Economic recovery for some, millions still struggling

Treasurer Josh Frydenberg boasts that “Australia is leading the global economic recovery” and that living standards have risen by a “remarkable” 5.8 per cent over the past year.

Some people are doing very well indeed. According to the Australian Bureau of Statistics (ABS), company gross operating profits rose from 2.6 per cent in March 2020 to 11.9 per cent a year later.

Property speculators are making hay as house prices rocket.

But the headlines disguise the fact that millions of workers are doing it tough, whether they have a job or not.

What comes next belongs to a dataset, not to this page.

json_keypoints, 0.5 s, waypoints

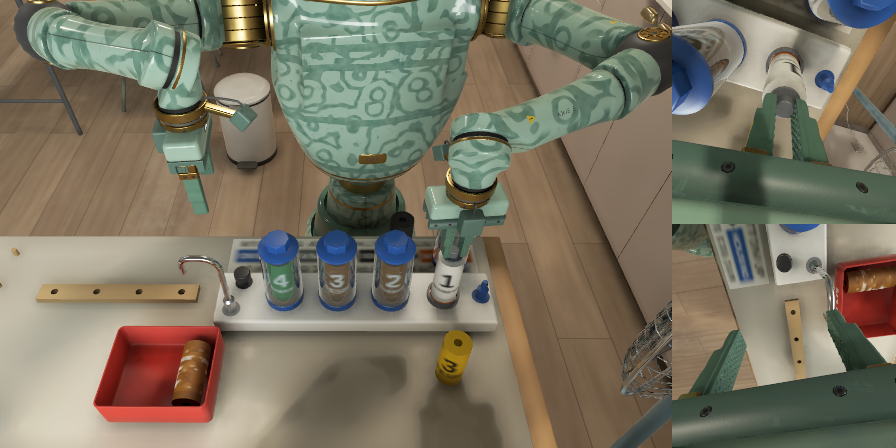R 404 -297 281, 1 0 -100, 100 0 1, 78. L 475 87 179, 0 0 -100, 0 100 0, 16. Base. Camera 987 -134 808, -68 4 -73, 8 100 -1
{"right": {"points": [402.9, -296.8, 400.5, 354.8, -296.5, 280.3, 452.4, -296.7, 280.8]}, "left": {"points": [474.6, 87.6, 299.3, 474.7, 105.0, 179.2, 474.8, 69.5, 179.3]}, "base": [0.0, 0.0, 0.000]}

The ABS reported that at the end of March there were 1.1 million people holding down at least two jobs—covering 7.5 per cent of all jobs. Both are record figures. The number of people with two or more jobs has grown by a third since the end of June last year.

This reflects years of slow wage growth that have left most workers struggling to cope with living costs.

A thinktank, the McKell Institute, has reported that the average Australian worker would be earning $254 more a week if wages growth had continued at the rate achieved under the last Labor government.

Under Rudd and Gillard, from 2007 to 2013, wages grew by 4.6 per cent a year. But that rate plummeted to 2.5 per cent a year between 2014 and 2020 under the Coalition.

There are a range of factors at play here including public sector pay freezes, wage theft, modest minimum wage increases and, of course, anti-union laws that contribute to very low strike rates.

Another is the proportion of workers in full-time jobs with leave entitlements.

Alison Pennington at the Centre of Future Work reports that, in 2017, the number of such “good jobs” fell to just less than half of all employment for the first time on record.

She writes: “It’s still low, with around half (50.5 per cent) of all jobs full-time with paid entitlements at end-2020. This means, around half of employed Australians now confront one or more key dimensions of insecurity in their work (casual, part-time, marginal self-employment).”

Another reason workers are facing the pinch is revealed in inflation figures from the ABS that show the cost of basics has been rising twice as fast as the cost of luxuries.

The ABS is using a new method for calculating the level of inflation for necessities like food, housing, healthcare and transport separately from the inflation rate for discretionary items such as takeaway meals, alcohol and holidays. Together they make up the Consumer Price Index (CPI).

As Emma Dawson wrote in The Age: “Broken down this way, the figures released last month reveal that, during the ‘dog days’ before the COVID recession, the price of non-discretionary items increased by 14.8 per cent, while discretionary inflation was 12.9 per cent.

“Not too different—but when you take out the cost of tobacco … discretionary inflation was just 6.4 per cent. As less than 15 per cent of Australians are regular smokers, this lower figure is a more accurate reflection of the typical household.”


This is bad news for people on benefits such as JobSeeker, Parenting Payment Partnered, Special Benefit, Youth Allowance and Austudy, which are adjusted in line with overall CPI movements. (Age Pension, Service Pension, Disability Support Pension and Carer Payment rates are only partly linked to CPI.)

When benefits go up in line with the CPI figure, recipients are falling behind, given that they spend all their income on essentials whose prices are increasing at a much higher rate.

Jobseekers are also facing a fresh Coalition attack. People making new claims will not get paid until they have signed a job plan, which takes on average ten days.

The result is, according to the government’s own figures, that this change will affect about 144,000 jobseekers each year, with each to lose $450 in payments on average.

The Coalition are presiding over more poverty and misery. But we know there is an alternative.

In the middle of 2020, the Coronavirus Supplement meant poverty was briefly abolished.

According to the ABS, the share of disposable income going to the bottom one-fifth of households leapt from 4 per cent to almost 12 per cent.

People were able to pay bills, buy food and have the occasional treat without stress.

As a minimum, we need to fight for Jobseeker to be increased to $80 a day, for higher pensions and for more public housing.

Poverty is imposed by capitalism. It can be abolished if we resist.